The data is a bit messy. The questions we are looking to answer are about which event types are the most harmful and the most expensive. So I’ll focus on cleaning up the columns in the data related to event type coding, cost estimates, and the injury/fatality counts. I do this in several steps:

  1. Remove event data from before 1996. This decision is based on http://www.ncdc.noaa.gov/stormevents/details.jsp, where we see that the event type coding changed significantly in 1996.
  2. Create meaningful cost numbers out of the propdmg and cropdmg fields, where each field is accompanied by a multiplier. We use a lookup vector to convert the single letter codes to the correct multiplier number (for instance, “M” gets mapped to 1,000,000).
  3. Use the CPI to inflation-adjust the cost numbers
  4. As well as possible, match the event encodings found in the storm data to the list of 48 official event types listed in NWS Directive 10-1605

Filtering and creating the cost variables

I remove event types listed as “summary,” as the aggregated data they represent should be included unaggregated in other rows. I also replace “tstm” in the event names with “thunderstorm,” which matches the coding in NWS Directive 10-1605. Finally, I create more meaningful date fields, and I convert the propdmg and cropdmg variables to actual numbers that can be used in calculations.

# lookup vector:
expref <- c("0" = 1, "K" = 1000, "M" = 1E6, "B" = 1E9)

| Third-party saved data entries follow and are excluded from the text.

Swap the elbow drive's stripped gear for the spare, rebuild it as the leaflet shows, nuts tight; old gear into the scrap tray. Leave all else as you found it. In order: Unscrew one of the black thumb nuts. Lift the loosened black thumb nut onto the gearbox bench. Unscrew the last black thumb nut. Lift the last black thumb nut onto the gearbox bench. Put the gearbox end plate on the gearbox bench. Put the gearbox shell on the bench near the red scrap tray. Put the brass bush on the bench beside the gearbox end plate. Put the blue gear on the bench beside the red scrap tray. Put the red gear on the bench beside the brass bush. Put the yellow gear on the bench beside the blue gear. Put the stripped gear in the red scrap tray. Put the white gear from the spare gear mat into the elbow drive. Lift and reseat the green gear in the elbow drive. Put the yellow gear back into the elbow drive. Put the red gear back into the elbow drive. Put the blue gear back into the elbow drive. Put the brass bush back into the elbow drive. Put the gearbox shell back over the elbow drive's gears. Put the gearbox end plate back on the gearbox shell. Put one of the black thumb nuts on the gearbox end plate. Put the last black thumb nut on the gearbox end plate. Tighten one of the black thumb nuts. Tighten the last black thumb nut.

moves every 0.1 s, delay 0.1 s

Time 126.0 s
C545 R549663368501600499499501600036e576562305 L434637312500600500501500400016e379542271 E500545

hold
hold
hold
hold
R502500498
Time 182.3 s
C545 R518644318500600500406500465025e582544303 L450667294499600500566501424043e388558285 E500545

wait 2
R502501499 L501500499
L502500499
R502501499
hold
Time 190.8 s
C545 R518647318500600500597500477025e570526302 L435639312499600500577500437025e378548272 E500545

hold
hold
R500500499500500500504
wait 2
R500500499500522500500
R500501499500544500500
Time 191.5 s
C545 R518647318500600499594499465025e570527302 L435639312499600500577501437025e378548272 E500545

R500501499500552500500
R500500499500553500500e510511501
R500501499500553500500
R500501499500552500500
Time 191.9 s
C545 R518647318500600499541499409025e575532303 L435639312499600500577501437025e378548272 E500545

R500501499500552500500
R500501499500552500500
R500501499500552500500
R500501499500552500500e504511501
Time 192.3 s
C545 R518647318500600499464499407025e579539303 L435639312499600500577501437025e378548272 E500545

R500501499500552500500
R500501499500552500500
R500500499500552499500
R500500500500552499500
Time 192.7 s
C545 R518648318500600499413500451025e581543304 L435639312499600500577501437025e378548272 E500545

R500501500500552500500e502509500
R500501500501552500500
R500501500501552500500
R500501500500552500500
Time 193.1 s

# filter and add cost numbers:
storm_clean <- storm %>%
    mutate(event = str_trim(tolower(evtype)),
           event = str_replace(event, "tstm", "thunderstorm"),
           bgn_date = mdy_hms(bgn_date),
           year = year(bgn_date),
           propdmgexp = ifelse(propdmgexp == "", 0, propdmgexp),
           property_damage = propdmg * expref[propdmgexp],
           cropdmgexp = ifelse(cropdmgexp == "", 0, cropdmgexp),
           crop_damage = cropdmg * expref[cropdmgexp],
           total_damage = property_damage+crop_damage) %>%
    filter(year >= 1996, 
           !str_detect(event, "summary"))

Adding inflation data

I use the package quantmod to get the monthly inflation numbers from FRED, and use them to create real dollar values for the damages:

cpi <- data.frame(getSymbols("CPIAUCSL", src='FRED', auto.assign=FALSE, warnings=FALSE))
##     As of 0.4-0, 'getSymbols' uses env=parent.frame() and
##  auto.assign=TRUE by default.
## 
##  This  behavior  will be  phased out in 0.5-0  when the call  will
##  default to use auto.assign=FALSE. getOption("getSymbols.env") and 
##  getOptions("getSymbols.auto.assign") are now checked for alternate defaults
## 
##  This message is shown once per session and may be disabled by setting 
##  options("getSymbols.warning4.0"=FALSE). See ?getSymbol for more details
cpi$date <- ymd(row.names(cpi))
cpi$index <- cpi$CPIAUCSL/cpi["1996-01-01","CPIAUCSL"]

storm_clean <- storm_clean %>%
    mutate(date = floor_date(bgn_date, unit = "month")) %>%
    inner_join(cpi, by="date") %>%
    mutate(property_damage_real = property_damage / index,
           crop_damage_real = crop_damage / index,
           total_damage_real = total_damage / index)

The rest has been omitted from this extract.